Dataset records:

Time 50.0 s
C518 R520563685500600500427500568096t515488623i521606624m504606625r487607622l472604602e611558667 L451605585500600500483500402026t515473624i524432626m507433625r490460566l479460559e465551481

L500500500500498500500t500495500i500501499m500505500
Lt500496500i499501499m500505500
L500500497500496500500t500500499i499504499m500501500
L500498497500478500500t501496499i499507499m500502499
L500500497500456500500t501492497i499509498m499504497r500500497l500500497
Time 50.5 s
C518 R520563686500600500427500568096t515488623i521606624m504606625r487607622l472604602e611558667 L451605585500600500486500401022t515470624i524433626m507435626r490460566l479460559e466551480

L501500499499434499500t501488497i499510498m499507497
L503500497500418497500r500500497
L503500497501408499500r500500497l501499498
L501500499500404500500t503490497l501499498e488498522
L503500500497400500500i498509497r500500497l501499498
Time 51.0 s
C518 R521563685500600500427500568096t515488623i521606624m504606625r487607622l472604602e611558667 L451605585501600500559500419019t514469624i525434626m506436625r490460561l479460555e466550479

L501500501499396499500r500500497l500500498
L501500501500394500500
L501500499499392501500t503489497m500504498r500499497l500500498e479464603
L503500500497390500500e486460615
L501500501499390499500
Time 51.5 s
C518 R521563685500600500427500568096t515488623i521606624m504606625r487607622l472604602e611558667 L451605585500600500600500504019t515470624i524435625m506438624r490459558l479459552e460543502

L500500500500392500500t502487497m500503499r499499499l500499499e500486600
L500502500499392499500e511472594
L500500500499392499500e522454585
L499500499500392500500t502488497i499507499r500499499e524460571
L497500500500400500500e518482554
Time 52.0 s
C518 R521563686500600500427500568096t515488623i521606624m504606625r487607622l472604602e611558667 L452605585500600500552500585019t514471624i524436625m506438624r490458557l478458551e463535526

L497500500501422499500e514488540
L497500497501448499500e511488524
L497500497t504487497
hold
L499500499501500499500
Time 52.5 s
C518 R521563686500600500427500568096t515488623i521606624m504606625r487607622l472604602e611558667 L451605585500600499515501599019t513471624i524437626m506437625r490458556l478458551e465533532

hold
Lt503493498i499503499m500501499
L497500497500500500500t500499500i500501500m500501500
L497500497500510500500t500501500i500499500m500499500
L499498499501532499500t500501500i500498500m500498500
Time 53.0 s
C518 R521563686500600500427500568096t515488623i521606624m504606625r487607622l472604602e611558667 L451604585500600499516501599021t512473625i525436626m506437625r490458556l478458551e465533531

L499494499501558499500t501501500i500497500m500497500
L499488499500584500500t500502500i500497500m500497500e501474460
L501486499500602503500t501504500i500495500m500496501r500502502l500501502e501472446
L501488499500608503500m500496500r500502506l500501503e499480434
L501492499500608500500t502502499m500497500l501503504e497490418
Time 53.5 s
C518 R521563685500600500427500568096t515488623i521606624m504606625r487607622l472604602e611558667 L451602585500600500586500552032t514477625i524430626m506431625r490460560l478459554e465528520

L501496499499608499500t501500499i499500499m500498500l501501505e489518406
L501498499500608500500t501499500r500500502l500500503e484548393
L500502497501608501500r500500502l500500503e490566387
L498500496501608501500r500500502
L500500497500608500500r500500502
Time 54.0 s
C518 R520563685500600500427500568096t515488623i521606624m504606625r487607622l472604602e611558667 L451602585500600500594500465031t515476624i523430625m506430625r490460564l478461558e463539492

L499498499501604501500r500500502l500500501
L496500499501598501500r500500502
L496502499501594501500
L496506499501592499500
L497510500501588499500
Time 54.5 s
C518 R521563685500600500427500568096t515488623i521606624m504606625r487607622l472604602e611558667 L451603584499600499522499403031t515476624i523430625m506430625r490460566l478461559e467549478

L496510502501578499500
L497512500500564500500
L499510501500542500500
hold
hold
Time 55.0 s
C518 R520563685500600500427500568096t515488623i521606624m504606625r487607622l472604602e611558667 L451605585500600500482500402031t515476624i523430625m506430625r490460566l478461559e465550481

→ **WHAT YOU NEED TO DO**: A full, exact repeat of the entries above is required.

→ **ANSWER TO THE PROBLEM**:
Time 50.0 s
C518 R520563685500600500427500568096t515488623i521606624m504606625r487607622l472604602e611558667 L451605585500600500483500402026t515473624i524432626m507433625r490460566l479460559e465551481

L500500500500498500500t500495500i500501499m500505500
Lt500496500i499501499m500505500
L500500497500496500500t500500499i499504499m500501500
L500498497500478500500t501496499i499507499m500502499
L500500497500456500500t501492497i499509498m499504497r500500497l500500497
Time 50.5 s
C518 R520563686500600500427500568096t515488623i521606624m504606625r487607622l472604602e611558667 L451605585500600500486500401022t515470624i524433626m507435626r490460566l479460559e466551480

L501500499499434499500t501488497i499510498m499507497
L503500497500418497500r500500497
L503500497501408499500r500500497l501499498
L501500499500404500500t503490497l501499498e488498522
L503500500497400500500i498509497r500500497l501499498
Time 51.0 s
C518 R521563685500600500427500568096t515488623i521606624m504606625r487607622l472604602e611558667 L451605585501600500559500419019t514469624i525434626m506436625r490460561l479460555e466550479

L501500501499396499500r500500497l500500498
L501500501500394500500
L501500499499392501500t503489497m500504498r500499497l500500498e479464603
L503500500497390500500e486460615
L501500501499390499500
Time 51.5 s
C518 R521563685500600500427500568096t515488623i521606624m504606625r487607622l472604602e611558667 L451605585500600500600500504019t515470624i524435625m506438624r490459558l479459552e460543502

L500500500500392500500t502487497m500503499r499499499l500499499e500486600
L500502500499392499500e511472594
L500500500499392499500e522454585
L499500499500392500500t502488497i499507499r500499499e524460571
L497500500500400500500e518482554
Time 52.0 s
C518 R521563686500600500427500568096t515488623i521606624m504606625r487607622l472604602e611558667 L452605585500600500552500585019t514471624i524436625m506438624r490458557l478458551e463535526

L497500500501422499500e514488540
L497500497501448499500e511488524
L497500497t504487497
hold
L499500499501500499500
Time 52.5 s
C518 R521563686500600500427500568096t515488623i521606624m504606625r487607622l472604602e611558667 L451605585500600499515501599019t513471624i524437626m506437625r490458556l478458551e465533532

hold
Lt503493498i499503499m500501499
L497500497500500500500t500499500i500501500m500501500
L497500497500510500500t500501500i500499500m500499500
L499498499501532499500t500501500i500498500m500498500
Time 53.0 s
C518 R521563686500600500427500568096t515488623i521606624m504606625r487607622l472604602e611558667 L451604585500600499516501599021t512473625i525436626m506437625r490458556l478458551e465533531

L499494499501558499500t501501500i500497500m500497500
L499488499500584500500t500502500i500497500m500497500e501474460
L501486499500602503500t501504500i500495500m500496501r500502502l500501502e501472446
L501488499500608503500m500496500r500502506l500501503e499480434
L501492499500608500500t502502499m500497500l501503504e497490418
Time 53.5 s
C518 R521563685500600500427500568096t515488623i521606624m504606625r487607622l472604602e611558667 L451602585500600500586500552032t514477625i524430626m506431625r490460560l478459554e465528520

L501496499499608499500t501500499i499500499m500498500l501501505e489518406
L501498499500608500500t501499500r500500502l500500503e484548393
L500502497501608501500r500500502l500500503e490566387
L498500496501608501500r500500502
L500500497500608500500r500500502
Time 54.0 s
C518 R520563685500600500427500568096t515488623i521606624m504606625r487607622l472604602e611558667 L451602585500600500594500465031t515476624i523430625m506430625r490460564l478461558e463539492

L499498499501604501500r500500502l500500501
L496500499501598501500r500500502
L496502499501594501500
L496506499501592499500
L497510500501588499500
Time 54.5 s
C518 R521563685500600500427500568096t515488623i521606624m504606625r487607622l472604602e611558667 L451603584499600499522499403031t515476624i523430625m506430625r490460566l478461559e467549478

L496510502501578499500
L497512500500564500500
L499510501500542500500
hold
hold
Time 55.0 s
C518 R520563685500600500427500568096t515488623i521606624m504606625r487607622l472604602e611558667 L451605585500600500482500402031t515476624i523430625m506430625r490460566l478461559e465550481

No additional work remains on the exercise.